As long as China remains a viable market, NVIDIA has a chance to recover some of the Chinese revenue it lost.

That said, this is not "all orders are already placed," nor is it "restrictions have been lifted entirely." What it restores first and foremost is market expectations.

2. This Is a Limited Opening, Not a Full One

What's been approved isn't Blackwell, and it certainly isn't the future Rubin — it's the H200.

The H200 is powerful, but it is fundamentally a previous-generation flagship product based on the Hopper architecture.

The U.S. logic is clear: the newest and most powerful stays within the U.S. and allied systems; the previous-generation high-end can be sold in limited quantities.

So this doesn't mean the U.S. is abandoning AI chip controls — it means the controls are getting more nuanced. NVIDIA can keep making money, but cutting-edge compute isn't being released wholesale.

This news should not be read as "high-end AI chip restrictions are over."

More precisely: this is a phased easing under geopolitical policy pressure.

3. Revenue Upside, But Margin Comes at a Discount

If H200 shipments do materialize, they will clearly add to NVIDIA's top line.

Chinese tech giants have genuine demand for AI compute. Companies like Alibaba, Tencent, ByteDance, and JD.com all rely on high-performance AI chips — for large language models, AI agents, recommendation systems, ad platforms, and cloud services. The demand is real.
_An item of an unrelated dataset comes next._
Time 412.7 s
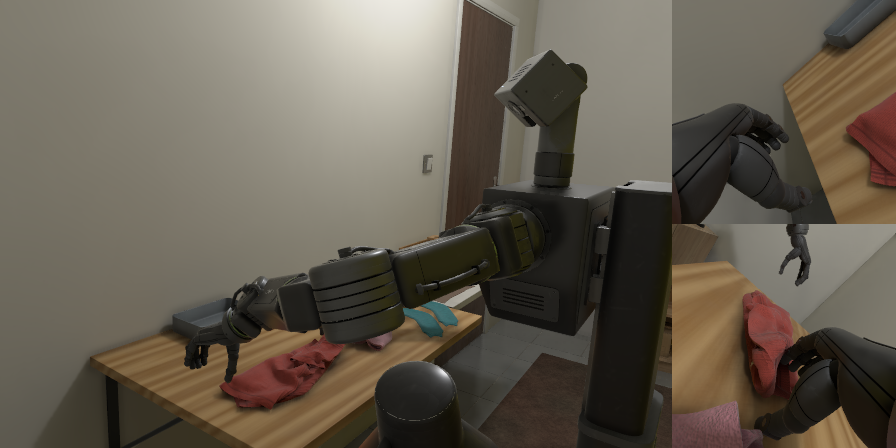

If they can buy, they will.

But this revenue won't come with full, unfettered margins.

Sales to China may involve additional policy costs, compliance requirements, or even revenue-sharing arrangements.

So the right way to read the earnings impact is: revenue is a positive; margins are a discounted positive.

It can improve market expectations for NVIDIA's China business, but it's unlikely to single-handedly trigger a new round of valuation re-rating.

4. The Real Value Is in the Expectation Reset

What markets fear most isn't bad news — it's uncertainty.

The previous anxiety around NVIDIA's China business was, at its core, uncertainty: Can they sell at all? What can they sell? How much? Are Chinese customers even willing to buy?

The H200 approval releases at least one signal: NVIDIA has not been completely sidelined in China.

This will repair some of the valuation discount.

Especially for a company of NVIDIA's scale, any recovery in an additional market tends to get amplified by the market.

Because investors aren't buying one quarter of orders — they're buying the certainty of sustained AI compute demand expansion over the next several years.

5. NVIDIA's Core Story Is Still Not About the H200

This is the most important point.

NVIDIA's long-term investment thesis is not built on H200 sales to China.

What will truly determine NVIDIA's future market cap is:

  • Whether Blackwell can sustain its ramp;
  • Whether the Rubin cycle can successfully take over;
  • Whether global cloud providers continue to maintain AI capex;
  • Whether AI agents and enterprise AI applications generate real compute demand;
  • Whether NVIDIA can defend its software-hardware ecosystem moat.

H200 entering China is a marginal positive. Blackwell and Rubin ramping globally is the core thesis.

So if the H200 approval leads you to believe NVIDIA is about to unlock some enormous new opportunity overnight, I think that's getting carried away.

But if your takeaway is that this proves global demand for NVIDIA is so strong that most parties simply can't afford to cut NVIDIA out — I agree with that.

6. What Should Investors Do?

My conclusion: if you're already holding, keep holding; if you're not, don't chase the rally blindly because of this news.

For existing holders, this is a bonus on top of a solid position. It signals that NVIDIA's core thesis remains intact and that the previously suppressed China business is showing marginal improvement. It strengthens conviction.

For those without a position, one headline is not a reason to chase a surge. NVIDIA is genuinely excellent as a long-term holding, but after a sustained short-term run-up, volatility and pullbacks are part of the deal.

The truly comfortable entry point is usually not when positive news is everywhere — it's when the market has unfairly punished the stock over short-term concerns.